Instant ayahuasca little lightening bolt TEK

[Sakkadelic]

40% is apparently the optimal concentration for tannin precipitation. Why not start directly with a 40% ethanol solution instead? As water is a good solvent too.

Yes I think that would be the better option for oral consumption, but for smoalking It's maybe better to minimize the water content to reduce the solubility of contaminants, like calcium hydroxide for example, it is slightly soluble in water but not in ethanol. If there's a way to reliably clean it later (without NPS), then starting with 40% would be good, as I believe the cleaning steps would be required in either case.

I'm sure Transform will be able to advise you about how to proceed, and about any potential dangers of calcium acetate. While I'm sure it's not too healthy to smoke, smoking anything by combustion is unhealthy. So my concern would be if it's particularly worse than smoking the compounds found in typical changa plants.

For the second batch which I would like to use for changa I did not use acetic acid so the main contaminants should be calcium carbonate and calcium tannate, these are insoluble in ethanol and do not gel up like calcium acetate but they are very fine particles, so I am hoping with patience and filtering I will remove the majority of them.

Here's the concise LLM output for reference

Risks of smoking substances containing CaCO₃ or Ca-tannate:

• Formation of caustic calcium oxide (irritates and burns lungs/throat)
• Respiratory irritation from fine particulate matter
• Release of CO₂ reducing oxygen intake
• Toxic organic vapors from tannate decomposition (phenols, catechols)
• Chemical burns to mucous membranes
• Unknown impurities or untested combustion products → potential toxic exposure

I feel mostly concerned about the calcium oxide formation which might occur as the temperature at the tip of a cigarette for example can reach 900 °C. And also about the PM.
Maybe most of the stuff will remain as ash if smoalked in a joint that it wouldn't be a major concern comapred to what you said about smoking anything in general.

 

[Sakkadelic]

On the first try I did the microwave acid cooks and pulled with 95% ethanol in the fridge. I ended up with 0.63 g (2.5 %) semi solid goo from 25 g ACRB. I then based the leftover bark and pulled directly with ethanol, this gave around 0.35 g (1.4%) goo that hardened. A total of 3.9% yield, a significant amount of contaminants, I used to get around 1.8% goo with naphtha pulls on this bark. At this point I assumed the contaminants are mainly calcium hydroxide and/or calcium tannate, both insoluble in the ethanol but the ethanol remaind cloudy even with filtration, it seems like there are very fine particles suspended that are hard to filter. The calcium hydroxide would eventually turn into calcium carbonate and I thought once I redissolve with 95% ethanol to make changa I'd be able to get rid of most of it by filtration. However, when I added the ethanol the majority of the mass refused to dissolve. At first I left the ethanol covering the goo without stirring and after few hours it seemed to strip away the color but the goo still had its form and did not dissolve. So I tried to dissolve it by stirring in a hot water bath, but it turned into a granular sticky mess like crystalized honey and adding more ethanol did not help. It got so messy everything became sticky and smelling of dmt, and the pipette clogged and I splashed some into the water bath, luckily there wasn't a lot of water.

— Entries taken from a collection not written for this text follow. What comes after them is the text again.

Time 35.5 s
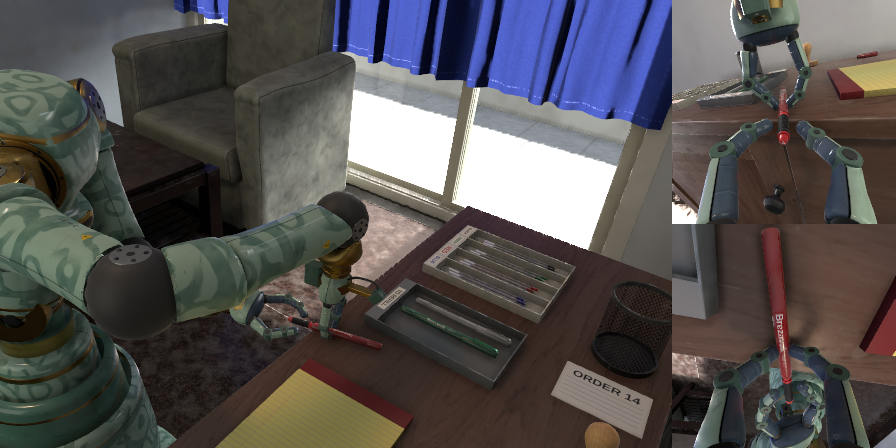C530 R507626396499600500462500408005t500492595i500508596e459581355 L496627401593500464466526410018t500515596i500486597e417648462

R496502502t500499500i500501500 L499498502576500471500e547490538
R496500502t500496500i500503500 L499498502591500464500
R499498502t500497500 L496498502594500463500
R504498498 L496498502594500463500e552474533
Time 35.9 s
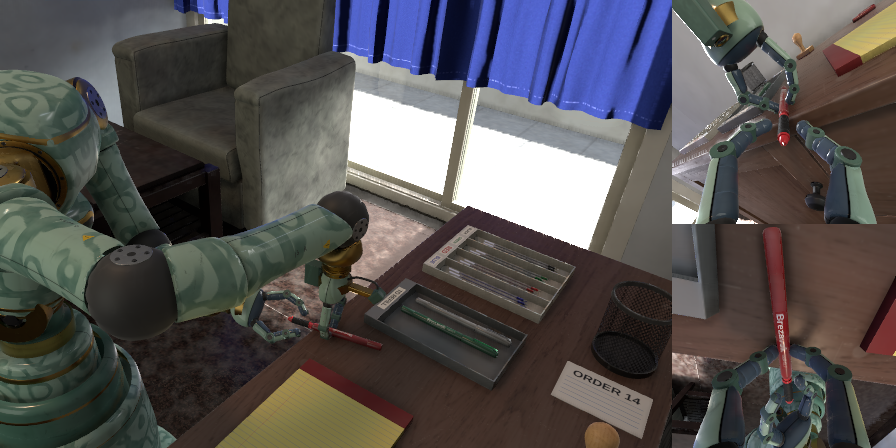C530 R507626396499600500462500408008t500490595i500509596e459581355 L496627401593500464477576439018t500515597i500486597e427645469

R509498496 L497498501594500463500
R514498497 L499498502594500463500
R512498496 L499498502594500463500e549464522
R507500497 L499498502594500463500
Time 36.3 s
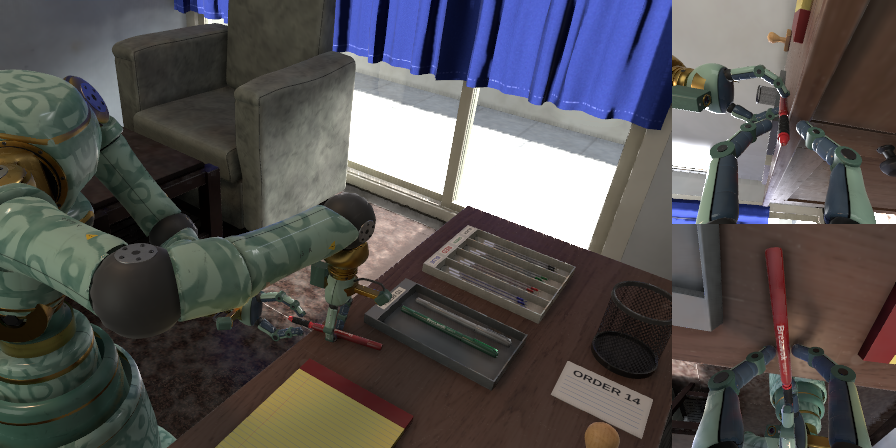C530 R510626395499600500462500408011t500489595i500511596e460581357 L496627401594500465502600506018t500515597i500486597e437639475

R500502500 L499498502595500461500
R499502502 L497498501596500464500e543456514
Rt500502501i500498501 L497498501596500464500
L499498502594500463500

Today I tried cleaning up the dirty dmt (top left) from the first extraction. I recalled Transform mentioning that dmt (clean dmt) will float as an oil on top of water in a fridge, and I wanted to try that. I used natural mineral water with low mineral content and a pH of 8.2, once I added some drops to the dirty dmt it crumbled and disingrated, after adding more water and stirring, it seemed like a decent part had dissolved and small orange granules remained, some floated, some sank, and the water became cloudy. I assume the calcium acetate dissolved in the water and the dmt along with the insoluble calcium tannate and/or calcium hydroxide/carbonate had formed these granules and made the water cloudy, maybe that's why it didn't form an oil. I then transfered it into a small funnel stuffed with a piece of cotton (bottom left) and after the water passed I was left with that orange sediment. And then I washed it with hot ethanol and it looked like most of it dissolved and the filtered alcohol was clear and colored orange (right) and a small amount of calcium tannate and/or calcium hydroxide/carbonate was left behind.

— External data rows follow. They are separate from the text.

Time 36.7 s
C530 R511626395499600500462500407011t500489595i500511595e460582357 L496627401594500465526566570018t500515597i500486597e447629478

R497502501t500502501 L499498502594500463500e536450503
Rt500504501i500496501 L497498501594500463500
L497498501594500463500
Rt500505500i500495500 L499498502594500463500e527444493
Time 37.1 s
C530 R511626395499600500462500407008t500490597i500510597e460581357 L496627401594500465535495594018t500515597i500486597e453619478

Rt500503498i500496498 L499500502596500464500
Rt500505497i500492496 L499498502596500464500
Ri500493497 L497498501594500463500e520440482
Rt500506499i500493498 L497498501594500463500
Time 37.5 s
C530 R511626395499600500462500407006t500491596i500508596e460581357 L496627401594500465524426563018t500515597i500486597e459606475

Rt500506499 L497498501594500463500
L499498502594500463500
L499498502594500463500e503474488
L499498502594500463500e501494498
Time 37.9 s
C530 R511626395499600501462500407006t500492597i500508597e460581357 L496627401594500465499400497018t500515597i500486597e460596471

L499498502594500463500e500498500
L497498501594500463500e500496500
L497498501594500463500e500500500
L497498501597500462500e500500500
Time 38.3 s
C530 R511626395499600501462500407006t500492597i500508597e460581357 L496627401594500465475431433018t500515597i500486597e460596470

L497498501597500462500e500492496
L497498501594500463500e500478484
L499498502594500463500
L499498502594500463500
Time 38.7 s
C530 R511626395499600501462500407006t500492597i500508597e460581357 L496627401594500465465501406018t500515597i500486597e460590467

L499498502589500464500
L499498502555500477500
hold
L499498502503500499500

This whole process was again messy and sticky and I am sure I didn't clean it fully and lost some more dmt in the process but I feel it is already much better. To make enhanced leaf I added dried salvia fruticosa that I picked from the nearby woods which smokes really smoothly. I used 500 mg salvia fruticosa, the same theoretical dmt amount in the 25 g of bark to get a theoretical 1:1 EL, but as I've lost quite a bit of the goods It's more likely to be around 1:2-3 EL.

It was nice to experiment with the first botched extraction and hopefully I'll be able to finish up the second extraction better. Overall I feel good about this method and I'm sure with more attempts I'll be able to get a relatively clean product for smoalking with good yields.